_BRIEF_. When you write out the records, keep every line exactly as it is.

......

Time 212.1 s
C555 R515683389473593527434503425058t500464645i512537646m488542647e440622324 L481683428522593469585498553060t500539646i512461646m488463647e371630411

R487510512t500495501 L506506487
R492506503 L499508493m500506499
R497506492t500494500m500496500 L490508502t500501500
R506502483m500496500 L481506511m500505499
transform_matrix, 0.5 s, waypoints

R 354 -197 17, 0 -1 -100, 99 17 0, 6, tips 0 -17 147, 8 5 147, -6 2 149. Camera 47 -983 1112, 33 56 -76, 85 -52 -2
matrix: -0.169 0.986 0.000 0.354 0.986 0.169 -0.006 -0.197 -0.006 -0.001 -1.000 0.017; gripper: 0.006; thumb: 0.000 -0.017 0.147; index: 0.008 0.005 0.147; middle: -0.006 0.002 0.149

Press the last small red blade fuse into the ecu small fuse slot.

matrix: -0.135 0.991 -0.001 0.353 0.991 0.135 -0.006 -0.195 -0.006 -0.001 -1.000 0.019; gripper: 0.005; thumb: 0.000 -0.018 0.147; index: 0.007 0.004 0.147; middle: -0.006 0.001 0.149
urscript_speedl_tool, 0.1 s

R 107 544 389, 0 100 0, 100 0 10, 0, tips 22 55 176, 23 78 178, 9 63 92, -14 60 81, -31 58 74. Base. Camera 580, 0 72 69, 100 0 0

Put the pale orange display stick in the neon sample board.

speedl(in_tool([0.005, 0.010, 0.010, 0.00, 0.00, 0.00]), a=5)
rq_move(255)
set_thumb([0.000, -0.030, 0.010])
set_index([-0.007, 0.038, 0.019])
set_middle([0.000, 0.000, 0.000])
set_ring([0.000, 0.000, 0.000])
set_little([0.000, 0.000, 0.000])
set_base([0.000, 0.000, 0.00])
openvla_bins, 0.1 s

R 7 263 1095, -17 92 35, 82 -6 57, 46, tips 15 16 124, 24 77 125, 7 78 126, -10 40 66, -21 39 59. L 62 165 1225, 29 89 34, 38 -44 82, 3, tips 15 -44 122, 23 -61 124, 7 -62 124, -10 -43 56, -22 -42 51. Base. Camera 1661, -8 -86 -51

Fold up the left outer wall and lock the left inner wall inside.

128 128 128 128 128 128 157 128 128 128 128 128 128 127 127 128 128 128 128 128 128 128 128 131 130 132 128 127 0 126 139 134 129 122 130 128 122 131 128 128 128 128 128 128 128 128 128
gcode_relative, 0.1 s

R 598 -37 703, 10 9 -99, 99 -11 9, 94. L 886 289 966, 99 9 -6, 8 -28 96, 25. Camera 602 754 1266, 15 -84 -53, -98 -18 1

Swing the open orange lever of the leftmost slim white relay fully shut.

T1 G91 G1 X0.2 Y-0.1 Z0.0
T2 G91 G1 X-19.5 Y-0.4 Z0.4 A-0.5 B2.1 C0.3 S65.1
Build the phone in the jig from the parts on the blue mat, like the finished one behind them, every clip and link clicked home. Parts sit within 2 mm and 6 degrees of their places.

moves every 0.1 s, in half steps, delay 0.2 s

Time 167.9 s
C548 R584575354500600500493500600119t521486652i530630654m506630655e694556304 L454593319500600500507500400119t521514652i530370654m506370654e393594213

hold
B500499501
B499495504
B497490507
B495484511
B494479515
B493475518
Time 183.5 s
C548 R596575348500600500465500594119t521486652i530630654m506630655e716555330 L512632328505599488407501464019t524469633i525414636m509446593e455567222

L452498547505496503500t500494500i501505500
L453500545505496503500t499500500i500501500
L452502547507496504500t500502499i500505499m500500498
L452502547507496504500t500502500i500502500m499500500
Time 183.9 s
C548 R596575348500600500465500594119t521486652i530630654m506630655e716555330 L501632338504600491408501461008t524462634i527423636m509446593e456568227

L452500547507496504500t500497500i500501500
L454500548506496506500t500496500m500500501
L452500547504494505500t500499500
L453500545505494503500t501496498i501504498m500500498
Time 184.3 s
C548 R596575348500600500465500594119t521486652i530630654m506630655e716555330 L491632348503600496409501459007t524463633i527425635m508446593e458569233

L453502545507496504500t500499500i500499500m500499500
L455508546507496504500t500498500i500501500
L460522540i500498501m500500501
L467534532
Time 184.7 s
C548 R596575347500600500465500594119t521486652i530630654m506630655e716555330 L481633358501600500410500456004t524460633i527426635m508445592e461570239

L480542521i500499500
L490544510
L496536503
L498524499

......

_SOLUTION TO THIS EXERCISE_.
Time 212.1 s
C555 R515683389473593527434503425058t500464645i512537646m488542647e440622324 L481683428522593469585498553060t500539646i512461646m488463647e371630411

R487510512t500495501 L506506487
R492506503 L499508493m500506499
R497506492t500494500m500496500 L490508502t500501500
R506502483m500496500 L481506511m500505499
transform_matrix, 0.5 s, waypoints

R 354 -197 17, 0 -1 -100, 99 17 0, 6, tips 0 -17 147, 8 5 147, -6 2 149. Camera 47 -983 1112, 33 56 -76, 85 -52 -2
matrix: -0.169 0.986 0.000 0.354 0.986 0.169 -0.006 -0.197 -0.006 -0.001 -1.000 0.017; gripper: 0.006; thumb: 0.000 -0.017 0.147; index: 0.008 0.005 0.147; middle: -0.006 0.002 0.149

Press the last small red blade fuse into the ecu small fuse slot.

matrix: -0.135 0.991 -0.001 0.353 0.991 0.135 -0.006 -0.195 -0.006 -0.001 -1.000 0.019; gripper: 0.005; thumb: 0.000 -0.018 0.147; index: 0.007 0.004 0.147; middle: -0.006 0.001 0.149
urscript_speedl_tool, 0.1 s

R 107 544 389, 0 100 0, 100 0 10, 0, tips 22 55 176, 23 78 178, 9 63 92, -14 60 81, -31 58 74. Base. Camera 580, 0 72 69, 100 0 0

Put the pale orange display stick in the neon sample board.

speedl(in_tool([0.005, 0.010, 0.010, 0.00, 0.00, 0.00]), a=5)
rq_move(255)
set_thumb([0.000, -0.030, 0.010])
set_index([-0.007, 0.038, 0.019])
set_middle([0.000, 0.000, 0.000])
set_ring([0.000, 0.000, 0.000])
set_little([0.000, 0.000, 0.000])
set_base([0.000, 0.000, 0.00])
openvla_bins, 0.1 s

R 7 263 1095, -17 92 35, 82 -6 57, 46, tips 15 16 124, 24 77 125, 7 78 126, -10 40 66, -21 39 59. L 62 165 1225, 29 89 34, 38 -44 82, 3, tips 15 -44 122, 23 -61 124, 7 -62 124, -10 -43 56, -22 -42 51. Base. Camera 1661, -8 -86 -51

Fold up the left outer wall and lock the left inner wall inside.

128 128 128 128 128 128 157 128 128 128 128 128 128 127 127 128 128 128 128 128 128 128 128 131 130 132 128 127 0 126 139 134 129 122 130 128 122 131 128 128 128 128 128 128 128 128 128
gcode_relative, 0.1 s

R 598 -37 703, 10 9 -99, 99 -11 9, 94. L 886 289 966, 99 9 -6, 8 -28 96, 25. Camera 602 754 1266, 15 -84 -53, -98 -18 1

Swing the open orange lever of the leftmost slim white relay fully shut.

T1 G91 G1 X0.2 Y-0.1 Z0.0
T2 G91 G1 X-19.5 Y-0.4 Z0.4 A-0.5 B2.1 C0.3 S65.1
Build the phone in the jig from the parts on the blue mat, like the finished one behind them, every clip and link clicked home. Parts sit within 2 mm and 6 degrees of their places.

moves every 0.1 s, in half steps, delay 0.2 s

Time 167.9 s
C548 R584575354500600500493500600119t521486652i530630654m506630655e694556304 L454593319500600500507500400119t521514652i530370654m506370654e393594213

hold
B500499501
B499495504
B497490507
B495484511
B494479515
B493475518
Time 183.5 s
C548 R596575348500600500465500594119t521486652i530630654m506630655e716555330 L512632328505599488407501464019t524469633i525414636m509446593e455567222

L452498547505496503500t500494500i501505500
L453500545505496503500t499500500i500501500
L452502547507496504500t500502499i500505499m500500498
L452502547507496504500t500502500i500502500m499500500
Time 183.9 s
C548 R596575348500600500465500594119t521486652i530630654m506630655e716555330 L501632338504600491408501461008t524462634i527423636m509446593e456568227

L452500547507496504500t500497500i500501500
L454500548506496506500t500496500m500500501
L452500547504494505500t500499500
L453500545505494503500t501496498i501504498m500500498
Time 184.3 s
C548 R596575348500600500465500594119t521486652i530630654m506630655e716555330 L491632348503600496409501459007t524463633i527425635m508446593e458569233

L453502545507496504500t500499500i500499500m500499500
L455508546507496504500t500498500i500501500
L460522540i500498501m500500501
L467534532
Time 184.7 s
C548 R596575347500600500465500594119t521486652i530630654m506630655e716555330 L481633358501600500410500456004t524460633i527426635m508445592e461570239

L480542521i500499500
L490544510
L496536503
L498524499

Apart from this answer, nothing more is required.